Equidistant change-point times between the tMRCA and the present

Keep in mind that the time of the origin represents the start of the outbreak, which is always bigger than the tMRCA of the sampled tree. If all infections are in the sampled tree (i.e. the sampled tree is the complete tree), the tMRCA would represent the time of the first transmission from the index case to cause the second infection. The origin represents the time the index case became infected. (In methods based on the Kingman coalescent the origin is not estimated and the process stops at the tMRCA of the sampled tree).

Why do this?

The default behaviour of BDSKY is to place change-point times at equally spaced intervals between the origin and the present, as below.

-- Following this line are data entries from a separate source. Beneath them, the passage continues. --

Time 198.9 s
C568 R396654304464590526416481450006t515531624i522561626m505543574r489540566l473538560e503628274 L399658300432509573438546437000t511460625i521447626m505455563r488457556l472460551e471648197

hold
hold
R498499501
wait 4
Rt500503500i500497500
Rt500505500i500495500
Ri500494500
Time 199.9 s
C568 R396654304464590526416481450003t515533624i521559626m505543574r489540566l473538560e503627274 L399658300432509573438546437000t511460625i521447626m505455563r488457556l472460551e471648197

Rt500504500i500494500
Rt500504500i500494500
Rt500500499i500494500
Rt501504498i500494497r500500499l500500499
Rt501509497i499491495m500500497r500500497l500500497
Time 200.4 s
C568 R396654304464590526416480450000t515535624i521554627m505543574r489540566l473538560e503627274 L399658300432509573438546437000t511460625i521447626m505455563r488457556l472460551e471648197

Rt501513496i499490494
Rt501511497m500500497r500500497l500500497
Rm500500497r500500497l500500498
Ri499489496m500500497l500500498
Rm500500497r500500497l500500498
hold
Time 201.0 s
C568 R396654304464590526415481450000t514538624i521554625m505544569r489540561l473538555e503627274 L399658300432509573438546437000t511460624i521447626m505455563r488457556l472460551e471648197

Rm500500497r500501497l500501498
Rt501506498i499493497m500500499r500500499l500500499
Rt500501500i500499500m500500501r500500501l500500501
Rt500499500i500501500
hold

Equidistant change-point times between the origin and the present

For most applications this is sufficient. However, when the origin branch is longer than one of the intervals, a change-point time will be placed on the origin branch (as below). This is problematic, because there is no information to identify rate-changes on the origin branch. Therefore, in some cases, equidistant change-point times between the origin and the present can cause problems with convergence and result in poor estimates.

Equidistant change-point times between the origin and the present

Without TreeSlicer

It is not possible to set equidistant change-point times between the tMRCA and the present using just BDSKY, without also fixing the tree.

The closest alternative is to condition the likelihood on the tMRCA of the tree, instead of the origin of the outbreak (by setting the option conditionOnRoot).

<distribution id="BirthDeathSkySerial" 
              spec="beast.evolution.speciation.BirthDeathSkylineModel" 
              tree="@Tree"
              reproductiveNumber="@reproductiveNumber" 
              becomeUninfectiousRate="@becomeUninfectiousRate" 
              samplingProportion="@samplingProportion" 
              conditionOnRoot="true"/>

Equidistant change-point times between the origin and the present

Note that in this case the origin parameter is not estimated at all (in fact it is not part of the model).

With TreeSlicer

Example XML: dengue4_bdsky_equidistant5_treeslicer.xml

With TreeSlicer, we change birthRateChangeTimes to a TreeSlicer object, and explicitly tell it to place the change-point times between the tMRCA and the present.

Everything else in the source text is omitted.